皇太后见到她如此,也不好再说什么,她拂了下袖子,“不可如此,他已经....此事宗人府会还哀家一个真相的..这么小的皇子,何人如此恶毒,哀家定是不忧。”
皇太当然公开的语句有些凌乱,她还要说,见到祁陌城挥了下手,低下头暗然失色地向前走,“苏嬷...寻人查清此事。”
查清此事,夙漓歌掩在宽大袖中的手指紧紧地握住,不知为何,明明那身衣掌是夙晨曦的,她总感觉到那个小小的身子不似她的儿子的。
胖瘦与高度一样,白日时太过激动导致有些分辩不清楚,渐渐地冷静下来细想,总觉得差了些什么。
她匆匆站了起来,恢复了一惯的冷清正要走出去,被祁陌城一下子档住了去路,“漓儿,你这是..你这是要去那儿阿?”

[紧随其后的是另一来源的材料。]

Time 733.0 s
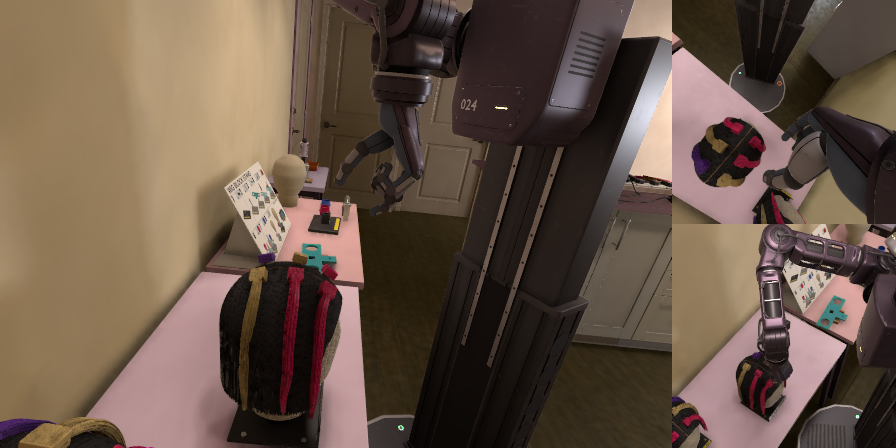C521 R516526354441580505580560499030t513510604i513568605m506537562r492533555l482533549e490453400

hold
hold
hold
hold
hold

他害怕她去看晨曦,直到现在他自己都不敢亲面去看那个孩子,那个孩子是他们两的第一个孩子,想想心腔就闷痛的不行,拽住她手腕的指尖抖了几下。
“放开手。”
夙漓歌的说话的很坚决,没有一点儿温度,她绝美艳丽的脸庞此刻看起来有一种飘渺的感觉,仿佛只要一闭上眼晴,她就会消失在自己的面前。
大殿上一片死寂。
谁都不敢吭一声,也不敢动一下,都在替皇后感到害怕,要知道祁陌城发起脾气很是可怕。
前段时日,这皇后不在宫中,他们这些随侍与奴婢可没有少受到祁陌城的怒火。
“他一下不是晨曦,他不是....”夙漓歌说这话,语气中有几分笃定。
她的孩子那么聪明,怎么可能会被人算计至死的呢。
屏风外面一直站在一个人,并不敢上前一步,他垂放在身侧的手一直握的紧紧的,过了好一会,他又转身暗然离开,并没有将自己知道的事情报出来。
老太监若有所思地望着他走远的身影。
终究还是顶不过女子的强势,祁陌城让开了路,只是幽幽地与她说了一句,“万事小心。”
走到屏风处,夙漓歌停了下来,她扬起了一抹倾城的笑颜,“不必了。”
那是他的孩儿吗?由此至终,夙漓歌都不曾瞧见他问过一句,她反倒比起他还要着急。
不过也是,祁陌城堂堂一个国君,以后,未来,还有三千的佳丽,少一个并不少。
翠儿见到气氛有些不大对劲,缩了下风要跨入门坎的脚步,就矗立在门外等皇后出来。
回到了假山池旁,夙漓歌看了一眼跟在自己身后一脸悲威的翠儿,开口道,“不准哭,晨曦没有事,他不是本宫的孩子,你找两个侍卫过来。”
“嗯。”翠儿眼框红肿,含泪地点头随即转身离去。
夙漓歌的目光落在她离去的背景一会,就转过身一直延着假山池走到了假山的后面,寻了几遍,并没有发现有任何的异样,正在烦间,听到几个宫女从东侧走过来。
想也没有多想,赶紧地收起自己躲到大树后边。
渐渐的那几个宫女走进了。
“你们听说了没,听说小皇子在这儿溺水了~”
“你这个人,嘴巴乱说话,小心掉脑袋呀,这是宫中,不比在外头呀,等下李嬷听到不得剪了你的舌头。”另一个宫女看起来年纪大了一圈。
小宫女有些惧怕,她圆滚滚的黑瞳想了一下,葱白的手指咬在嘴中反驳道,“按我说,那个根本就不是皇——”
话还没说完,另一个宫婢已经快速地将她的嘴巴给捂住了,并冷冷地警告她一声,不要多管闲事。